Embou­tis­sage pro­fond hydro­mé­ca­nique de la tôle (jus­qu’à 900 t de force de pression)

Embou­tis­sage conven­tion­nel des feuilles
(63–230 t de force de pression)

Filage auto­ma­tique des métaux
(hau­teur au centre : ‑750 ; lar­geur au centre : ‑1450 mm)

Filage manuel des métaux
(hau­teur du centre : ‑500 ; lar­geur du centre : ‑900 mm)

Tour
(L 1040 x P 100 ou lar­geur max. 1020 mm)

Des­sin profond

L’embou­tis­sage pro­fond est le for­mage par ten­sion-com­pres­sion d’une ébauche de tôle en un corps creux ouvert d’un côté, ou d’un corps creux pré-étiré en un corps creux de plus petite sec­tion sans modi­fier déli­bé­ré­ment l’é­pais­seur de la tôle. Dans de nom­breux cas, la géo­mé­trie de la pièce est symé­trique par rap­port à la rota­tion, mais elle peut aussi avoir presque n’im­porte quelle forme – avec des gradations.

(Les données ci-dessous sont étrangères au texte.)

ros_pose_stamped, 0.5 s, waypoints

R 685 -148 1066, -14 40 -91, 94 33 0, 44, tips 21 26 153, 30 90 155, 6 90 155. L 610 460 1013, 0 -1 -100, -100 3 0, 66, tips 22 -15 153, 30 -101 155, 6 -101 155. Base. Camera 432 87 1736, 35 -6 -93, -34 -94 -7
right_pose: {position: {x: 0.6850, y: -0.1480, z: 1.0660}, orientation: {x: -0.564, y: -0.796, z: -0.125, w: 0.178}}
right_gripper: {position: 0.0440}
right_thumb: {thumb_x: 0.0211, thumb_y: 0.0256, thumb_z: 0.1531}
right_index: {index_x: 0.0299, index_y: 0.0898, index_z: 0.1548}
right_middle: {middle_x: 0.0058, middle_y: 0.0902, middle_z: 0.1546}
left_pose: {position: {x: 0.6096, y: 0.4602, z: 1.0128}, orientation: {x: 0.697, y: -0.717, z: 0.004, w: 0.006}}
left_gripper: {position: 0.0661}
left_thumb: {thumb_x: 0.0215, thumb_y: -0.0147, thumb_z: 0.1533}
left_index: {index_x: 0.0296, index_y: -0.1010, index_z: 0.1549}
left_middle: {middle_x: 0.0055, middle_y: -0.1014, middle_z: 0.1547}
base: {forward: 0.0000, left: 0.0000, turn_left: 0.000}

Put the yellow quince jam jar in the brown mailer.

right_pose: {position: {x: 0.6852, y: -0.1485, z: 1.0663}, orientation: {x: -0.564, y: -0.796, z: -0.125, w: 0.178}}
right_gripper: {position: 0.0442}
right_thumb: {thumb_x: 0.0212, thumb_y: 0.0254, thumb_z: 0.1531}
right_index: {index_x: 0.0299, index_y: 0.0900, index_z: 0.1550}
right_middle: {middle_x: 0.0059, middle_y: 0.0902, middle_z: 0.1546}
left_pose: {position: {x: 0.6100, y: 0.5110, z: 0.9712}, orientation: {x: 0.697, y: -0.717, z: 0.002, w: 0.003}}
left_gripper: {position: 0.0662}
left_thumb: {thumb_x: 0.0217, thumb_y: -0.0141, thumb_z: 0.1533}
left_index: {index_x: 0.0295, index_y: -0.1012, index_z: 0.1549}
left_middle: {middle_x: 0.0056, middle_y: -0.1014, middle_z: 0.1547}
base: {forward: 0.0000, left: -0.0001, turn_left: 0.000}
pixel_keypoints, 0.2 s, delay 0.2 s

En règle géné­rale, un outil d’em­bou­tis­sage pro­fond se com­pose de trois élé­ments : le poin­çon d’embou­tis­sage pro­fond, la matrice d’embou­tis­sage pro­fond et le porte-flan (éga­le­ment appelé porte-feuille). Le but de la rete­nue est d’em­pê­cher la for­ma­tion indé­si­rable de plis dus aux contraintes de com­pres­sion tan­gen­tielle dans la bride. Une valeur carac­té­ris­tique impor­tante (condi­tion­nelle au maté­riau), qui décrit l’é­ten­due d’un for­mage, est le rap­port d’em­bou­tis­sage ß, qui est défini comme le quo­tient du dia­mètre cir­cu­laire d0 et du dia­mètre inté­rieur d1 de la cou­pelle (dia­mètre du poin­çon) lors de l’em­bou­tis­sage ini­tial. Pour la trac­tion vers l’a­vant, le rap­port d’em­bou­tis­sage est déter­miné à par­tir de la dimi­nu­tion du dia­mètre inté­rieur de la coupe.

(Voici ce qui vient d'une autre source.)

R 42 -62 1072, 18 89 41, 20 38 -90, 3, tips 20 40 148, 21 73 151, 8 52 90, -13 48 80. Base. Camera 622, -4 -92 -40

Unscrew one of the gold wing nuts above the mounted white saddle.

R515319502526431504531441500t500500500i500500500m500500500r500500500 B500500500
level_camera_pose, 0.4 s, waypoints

Les appli­ca­tions pos­sibles de l’em­bou­tis­sage pro­fond sont nom­breuses. L’une des rai­sons en est que de très nom­breux métaux peuvent être for­més par ce pro­cédé, à com­men­cer par l’alu­mi­nium, le lai­ton, le cuivre, la tôle d’a­cier, les alliages résis­tant à la rouille et aux acides, mais aussi les alliages résis­tant à la cha­leur et divers autres alliages métal­liques.

Les pièces embou­ties sont uti­li­sées dans la construc­tion de véhi­cules, le génie méca­nique, la tech­no­lo­gie spa­tiale, la tech­no­lo­gie solaire, les ménages, la tech­no­lo­gie éner­gé­tique, la chi­mie et bien d’autres domaines.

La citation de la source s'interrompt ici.